U.S. Army press officers in London had insisted that Lieut. General Lesley J. Mc-Nair, trainer of the Army’s ground fight ing forces, had been killed by the enemy. But too many-people knew better, and last week the tragic truth came out. Able, respected “Whitey” McNair had been killed by a bomb dropped from a U.S. plane.
Like many a plain front-line G.I., General McNair was hit by a wild salvo dropped in the heavy air preparations for the Normandy breakthrough (see WORLD BATTLEFRONTS).
Death from the errors of fellow soldiers is an old story in war—especially in combat involving aircraft. But few officers of such high rank have died that way.

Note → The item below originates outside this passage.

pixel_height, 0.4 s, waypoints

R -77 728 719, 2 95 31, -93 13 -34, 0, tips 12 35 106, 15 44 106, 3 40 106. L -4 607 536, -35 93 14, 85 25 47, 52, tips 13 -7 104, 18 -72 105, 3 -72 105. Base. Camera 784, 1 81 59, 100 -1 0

Most memorable accident in U.S. military history: the death of General Thomas (“Stonewall”) Jackson, who was shot by his North Carolinians as he galloped at dusk through a grove of trees at Chancellorsville.
When his aides asked the mortally wounded Jackson if he was badly hurt, he answered with an air of wonderment but no bitterness: “I think I am—and all my wounds are from my own men.” Supreme Headquarters’ report included no dying words from Whitey McNair, a thoroughgoing professional soldier who must also have died without bitterness.
Whitey McNair left an only son to carry on. This week the War Department announced that redheaded, 37-year-old Colonel Douglas McNair, a West Pointer and an artilleryman like his father, had been killed in action on Guam.